With the advent of stable diffusion/midjourney/dalle and upcoming text-to-video models from Google and Meta, what will be major challenges in computer vision? It feels like once text-to-video models get released, visual reasoning will be mostly solved, and the only thing left to do is to improve model accuracy/efficiency from there. I am fairly new to Computer Vision and would love to learn new possible areas of research. Thank you in advance!

Comments

You must log in or register to comment.

ml-research t1_j90suwh wrote on February 18, 2023 at 10:30 AM

#1,855,072

Finding open problems

Ulfgardleo t1_j912luv wrote on February 18, 2023 at 12:38 PM

#1,855,763

computer vision is a much broader problem domain than text to image or text to video. AFAIK 3D pose estimation under occlusions is an unsolved problem, still.

master3243 t1_j91xkeo wrote on February 18, 2023 at 4:46 PM

#1,858,523

There's way more to computer vision than what you listed.

Long form video understanding is still incredibly limited. Compared to the current SOTA capabilities of LLM to understand very long text and the various advancements in text summarization, video understanding seems to have an incredibly long ways to go.

Our current models can understand relatively very simple actions (sitting/standing/dancing) however compared to text, we want to reach a level where we can understand entire scenes in a movie or maybe even an entire movie, although that's more of a fantasy currently. Not to mention all the 3D input (instead of a projection 2D image) which adds extra complexity.

Comfortable_Use_5033 t1_j91z9ee wrote on February 18, 2023 at 4:57 PM

#1,858,682

semantic synthesis, I know that it has made a lots progress with those text-to-image diffusion models, but what I notice is that not much work is invested in semantic generation, especially video generation, or maybe I have just missed something.

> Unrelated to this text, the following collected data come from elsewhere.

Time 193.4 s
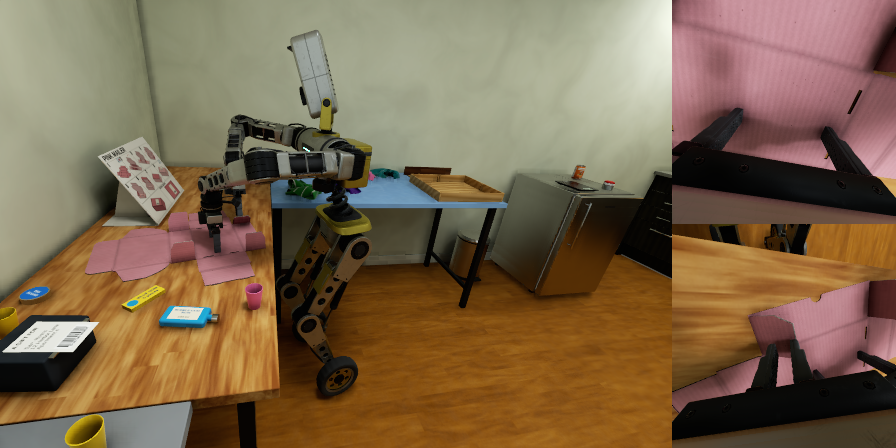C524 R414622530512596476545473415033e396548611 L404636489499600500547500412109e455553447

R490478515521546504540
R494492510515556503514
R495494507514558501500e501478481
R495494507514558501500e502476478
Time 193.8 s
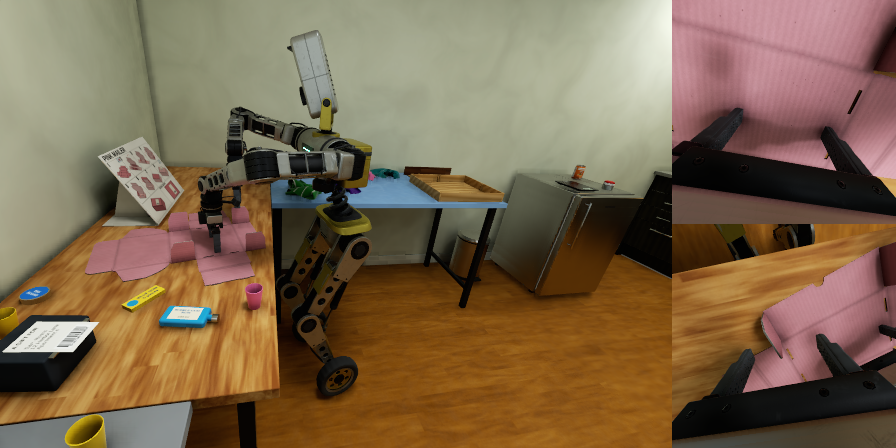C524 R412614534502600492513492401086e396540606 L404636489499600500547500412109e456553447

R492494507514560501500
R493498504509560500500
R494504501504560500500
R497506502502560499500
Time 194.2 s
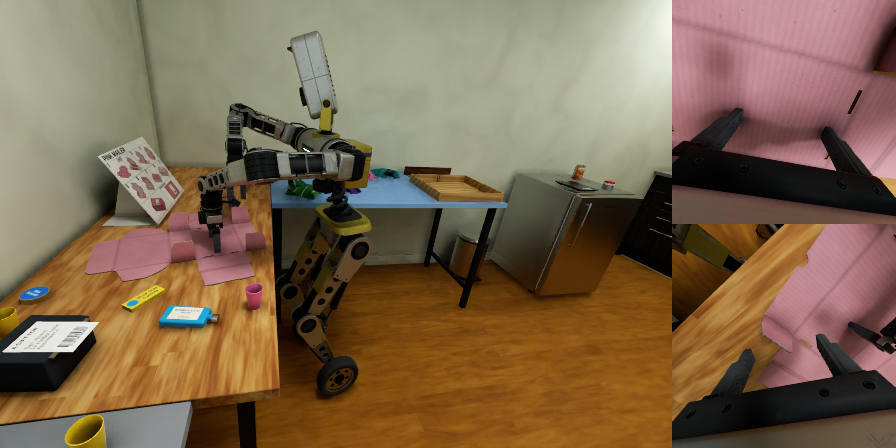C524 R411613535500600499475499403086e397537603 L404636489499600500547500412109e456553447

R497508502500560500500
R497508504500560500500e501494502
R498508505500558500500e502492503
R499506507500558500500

slashdave t1_j92o93s wrote on February 18, 2023 at 7:49 PM

#1,860,782

Generative models for text to video don't have much to do with the reverse, video to text (label).

stringerbell50 t1_j92tizo wrote on February 18, 2023 at 8:26 PM

#1,861,242

Image Segmentation.

buyIdris666 t1_j93m0ol wrote on February 19, 2023 at 12:00 AM

#1,863,689

Video will remain unsolved for a while.

LLM came first because the bit rate is lowest. A sentence of text is only a few hundred bits of information.

Now, image generation is getting good. It's still not perfect. The models are larger because there's maybe 100x the information in a high res image than a paragraph of text.

Video is even harder. 30 high res images a second. To make long, coherent, believable videos takes an enormous amount of data and processing power

uwashingtongold t1_j94qte2 wrote on February 19, 2023 at 5:47 AM

#1,867,013

Grounded vision understanding for qa relating to spatial concepts

currentscurrents t1_j96n0v8 wrote on February 19, 2023 at 5:37 PM

#1,872,371

Replying to stringerbell50 (#1,861,242)

Isn't that doing pretty good these days? CNNs can not only segment, but even semantically label every pixel in an image.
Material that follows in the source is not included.